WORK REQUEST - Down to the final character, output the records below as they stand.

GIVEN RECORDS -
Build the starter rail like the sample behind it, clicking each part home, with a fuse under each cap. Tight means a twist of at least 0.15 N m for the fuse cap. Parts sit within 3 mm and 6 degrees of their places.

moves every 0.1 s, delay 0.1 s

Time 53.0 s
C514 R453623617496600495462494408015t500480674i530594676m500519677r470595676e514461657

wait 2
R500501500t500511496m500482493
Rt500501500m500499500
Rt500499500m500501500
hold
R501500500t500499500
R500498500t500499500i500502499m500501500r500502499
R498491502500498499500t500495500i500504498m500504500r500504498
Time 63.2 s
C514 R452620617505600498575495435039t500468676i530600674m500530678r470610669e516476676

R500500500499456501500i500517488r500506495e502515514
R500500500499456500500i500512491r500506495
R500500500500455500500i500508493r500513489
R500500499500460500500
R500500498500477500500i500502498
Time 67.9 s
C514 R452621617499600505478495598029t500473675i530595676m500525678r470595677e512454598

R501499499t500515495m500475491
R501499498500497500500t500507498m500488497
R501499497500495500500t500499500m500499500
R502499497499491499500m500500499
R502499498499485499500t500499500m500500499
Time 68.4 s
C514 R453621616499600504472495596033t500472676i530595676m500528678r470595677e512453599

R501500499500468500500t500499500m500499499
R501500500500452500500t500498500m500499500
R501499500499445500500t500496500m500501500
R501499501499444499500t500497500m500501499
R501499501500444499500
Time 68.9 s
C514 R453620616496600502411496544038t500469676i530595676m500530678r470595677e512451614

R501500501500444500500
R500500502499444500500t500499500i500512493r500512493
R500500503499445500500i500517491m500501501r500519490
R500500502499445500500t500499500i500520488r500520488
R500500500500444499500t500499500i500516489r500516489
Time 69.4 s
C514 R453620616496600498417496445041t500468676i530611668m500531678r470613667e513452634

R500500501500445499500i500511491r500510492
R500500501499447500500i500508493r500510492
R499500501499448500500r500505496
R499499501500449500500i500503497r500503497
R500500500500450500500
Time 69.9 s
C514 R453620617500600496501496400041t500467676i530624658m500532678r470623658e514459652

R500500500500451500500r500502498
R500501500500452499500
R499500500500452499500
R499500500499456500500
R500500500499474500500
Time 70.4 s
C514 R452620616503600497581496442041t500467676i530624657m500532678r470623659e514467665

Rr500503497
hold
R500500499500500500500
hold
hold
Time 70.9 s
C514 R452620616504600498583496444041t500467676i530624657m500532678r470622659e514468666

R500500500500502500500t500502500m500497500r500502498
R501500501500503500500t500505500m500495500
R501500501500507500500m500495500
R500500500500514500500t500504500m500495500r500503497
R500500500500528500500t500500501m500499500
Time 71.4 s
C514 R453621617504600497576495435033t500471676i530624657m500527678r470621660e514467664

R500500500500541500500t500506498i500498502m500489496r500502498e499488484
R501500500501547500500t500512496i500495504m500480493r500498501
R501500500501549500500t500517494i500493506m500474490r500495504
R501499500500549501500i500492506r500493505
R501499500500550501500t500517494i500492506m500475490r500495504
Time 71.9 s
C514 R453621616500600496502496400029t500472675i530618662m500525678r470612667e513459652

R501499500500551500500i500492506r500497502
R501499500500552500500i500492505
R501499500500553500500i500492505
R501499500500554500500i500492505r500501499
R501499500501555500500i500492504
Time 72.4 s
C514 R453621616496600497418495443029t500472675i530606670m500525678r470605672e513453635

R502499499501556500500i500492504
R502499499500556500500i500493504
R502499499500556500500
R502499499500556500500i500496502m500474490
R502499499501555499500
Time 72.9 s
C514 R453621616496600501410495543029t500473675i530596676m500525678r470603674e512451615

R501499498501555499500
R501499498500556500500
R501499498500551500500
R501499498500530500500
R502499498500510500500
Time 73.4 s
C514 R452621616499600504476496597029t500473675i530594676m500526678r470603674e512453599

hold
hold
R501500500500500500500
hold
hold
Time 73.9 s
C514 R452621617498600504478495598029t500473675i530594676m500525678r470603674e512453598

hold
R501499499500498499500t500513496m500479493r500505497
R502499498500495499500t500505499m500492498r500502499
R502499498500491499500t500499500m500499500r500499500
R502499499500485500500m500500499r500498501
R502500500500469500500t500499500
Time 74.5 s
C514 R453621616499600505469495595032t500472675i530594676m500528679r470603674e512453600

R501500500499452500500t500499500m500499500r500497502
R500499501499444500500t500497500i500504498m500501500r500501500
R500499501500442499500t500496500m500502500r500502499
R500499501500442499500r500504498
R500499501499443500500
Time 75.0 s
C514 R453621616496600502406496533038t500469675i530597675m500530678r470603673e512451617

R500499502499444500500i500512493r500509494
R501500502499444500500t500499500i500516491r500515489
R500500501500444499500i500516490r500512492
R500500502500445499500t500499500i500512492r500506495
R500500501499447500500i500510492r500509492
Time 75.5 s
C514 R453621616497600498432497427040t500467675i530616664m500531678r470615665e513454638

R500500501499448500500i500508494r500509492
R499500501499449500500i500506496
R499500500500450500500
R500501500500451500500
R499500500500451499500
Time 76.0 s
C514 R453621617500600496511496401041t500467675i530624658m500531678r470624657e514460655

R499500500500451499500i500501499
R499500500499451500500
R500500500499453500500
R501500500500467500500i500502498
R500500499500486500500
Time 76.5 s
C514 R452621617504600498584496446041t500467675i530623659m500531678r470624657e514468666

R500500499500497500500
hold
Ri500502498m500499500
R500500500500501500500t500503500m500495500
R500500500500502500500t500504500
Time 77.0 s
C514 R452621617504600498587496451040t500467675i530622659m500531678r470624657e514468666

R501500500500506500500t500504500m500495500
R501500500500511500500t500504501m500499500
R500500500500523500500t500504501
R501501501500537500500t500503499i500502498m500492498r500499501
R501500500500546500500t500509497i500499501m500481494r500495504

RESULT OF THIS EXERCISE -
Build the starter rail like the sample behind it, clicking each part home, with a fuse under each cap. Tight means a twist of at least 0.15 N m for the fuse cap. Parts sit within 3 mm and 6 degrees of their places.

moves every 0.1 s, delay 0.1 s

Time 53.0 s
C514 R453623617496600495462494408015t500480674i530594676m500519677r470595676e514461657

wait 2
R500501500t500511496m500482493
Rt500501500m500499500
Rt500499500m500501500
hold
R501500500t500499500
R500498500t500499500i500502499m500501500r500502499
R498491502500498499500t500495500i500504498m500504500r500504498
Time 63.2 s
C514 R452620617505600498575495435039t500468676i530600674m500530678r470610669e516476676

R500500500499456501500i500517488r500506495e502515514
R500500500499456500500i500512491r500506495
R500500500500455500500i500508493r500513489
R500500499500460500500
R500500498500477500500i500502498
Time 67.9 s
C514 R452621617499600505478495598029t500473675i530595676m500525678r470595677e512454598

R501499499t500515495m500475491
R501499498500497500500t500507498m500488497
R501499497500495500500t500499500m500499500
R502499497499491499500m500500499
R502499498499485499500t500499500m500500499
Time 68.4 s
C514 R453621616499600504472495596033t500472676i530595676m500528678r470595677e512453599

R501500499500468500500t500499500m500499499
R501500500500452500500t500498500m500499500
R501499500499445500500t500496500m500501500
R501499501499444499500t500497500m500501499
R501499501500444499500
Time 68.9 s
C514 R453620616496600502411496544038t500469676i530595676m500530678r470595677e512451614

R501500501500444500500
R500500502499444500500t500499500i500512493r500512493
R500500503499445500500i500517491m500501501r500519490
R500500502499445500500t500499500i500520488r500520488
R500500500500444499500t500499500i500516489r500516489
Time 69.4 s
C514 R453620616496600498417496445041t500468676i530611668m500531678r470613667e513452634

R500500501500445499500i500511491r500510492
R500500501499447500500i500508493r500510492
R499500501499448500500r500505496
R499499501500449500500i500503497r500503497
R500500500500450500500
Time 69.9 s
C514 R453620617500600496501496400041t500467676i530624658m500532678r470623658e514459652

R500500500500451500500r500502498
R500501500500452499500
R499500500500452499500
R499500500499456500500
R500500500499474500500
Time 70.4 s
C514 R452620616503600497581496442041t500467676i530624657m500532678r470623659e514467665

Rr500503497
hold
R500500499500500500500
hold
hold
Time 70.9 s
C514 R452620616504600498583496444041t500467676i530624657m500532678r470622659e514468666

R500500500500502500500t500502500m500497500r500502498
R501500501500503500500t500505500m500495500
R501500501500507500500m500495500
R500500500500514500500t500504500m500495500r500503497
R500500500500528500500t500500501m500499500
Time 71.4 s
C514 R453621617504600497576495435033t500471676i530624657m500527678r470621660e514467664

R500500500500541500500t500506498i500498502m500489496r500502498e499488484
R501500500501547500500t500512496i500495504m500480493r500498501
R501500500501549500500t500517494i500493506m500474490r500495504
R501499500500549501500i500492506r500493505
R501499500500550501500t500517494i500492506m500475490r500495504
Time 71.9 s
C514 R453621616500600496502496400029t500472675i530618662m500525678r470612667e513459652

R501499500500551500500i500492506r500497502
R501499500500552500500i500492505
R501499500500553500500i500492505
R501499500500554500500i500492505r500501499
R501499500501555500500i500492504
Time 72.4 s
C514 R453621616496600497418495443029t500472675i530606670m500525678r470605672e513453635

R502499499501556500500i500492504
R502499499500556500500i500493504
R502499499500556500500
R502499499500556500500i500496502m500474490
R502499499501555499500
Time 72.9 s
C514 R453621616496600501410495543029t500473675i530596676m500525678r470603674e512451615

R501499498501555499500
R501499498500556500500
R501499498500551500500
R501499498500530500500
R502499498500510500500
Time 73.4 s
C514 R452621616499600504476496597029t500473675i530594676m500526678r470603674e512453599

hold
hold
R501500500500500500500
hold
hold
Time 73.9 s
C514 R452621617498600504478495598029t500473675i530594676m500525678r470603674e512453598

hold
R501499499500498499500t500513496m500479493r500505497
R502499498500495499500t500505499m500492498r500502499
R502499498500491499500t500499500m500499500r500499500
R502499499500485500500m500500499r500498501
R502500500500469500500t500499500
Time 74.5 s
C514 R453621616499600505469495595032t500472675i530594676m500528679r470603674e512453600

R501500500499452500500t500499500m500499500r500497502
R500499501499444500500t500497500i500504498m500501500r500501500
R500499501500442499500t500496500m500502500r500502499
R500499501500442499500r500504498
R500499501499443500500
Time 75.0 s
C514 R453621616496600502406496533038t500469675i530597675m500530678r470603673e512451617

R500499502499444500500i500512493r500509494
R501500502499444500500t500499500i500516491r500515489
R500500501500444499500i500516490r500512492
R500500502500445499500t500499500i500512492r500506495
R500500501499447500500i500510492r500509492
Time 75.5 s
C514 R453621616497600498432497427040t500467675i530616664m500531678r470615665e513454638

R500500501499448500500i500508494r500509492
R499500501499449500500i500506496
R499500500500450500500
R500501500500451500500
R499500500500451499500
Time 76.0 s
C514 R453621617500600496511496401041t500467675i530624658m500531678r470624657e514460655

R499500500500451499500i500501499
R499500500499451500500
R500500500499453500500
R501500500500467500500i500502498
R500500499500486500500
Time 76.5 s
C514 R452621617504600498584496446041t500467675i530623659m500531678r470624657e514468666

R500500499500497500500
hold
Ri500502498m500499500
R500500500500501500500t500503500m500495500
R500500500500502500500t500504500
Time 77.0 s
C514 R452621617504600498587496451040t500467675i530622659m500531678r470624657e514468666

R501500500500506500500t500504500m500495500
R501500500500511500500t500504501m500499500
R500500500500523500500t500504501
R501501501500537500500t500503499i500502498m500492498r500499501
R501500500500546500500t500509497i500499501m500481494r500495504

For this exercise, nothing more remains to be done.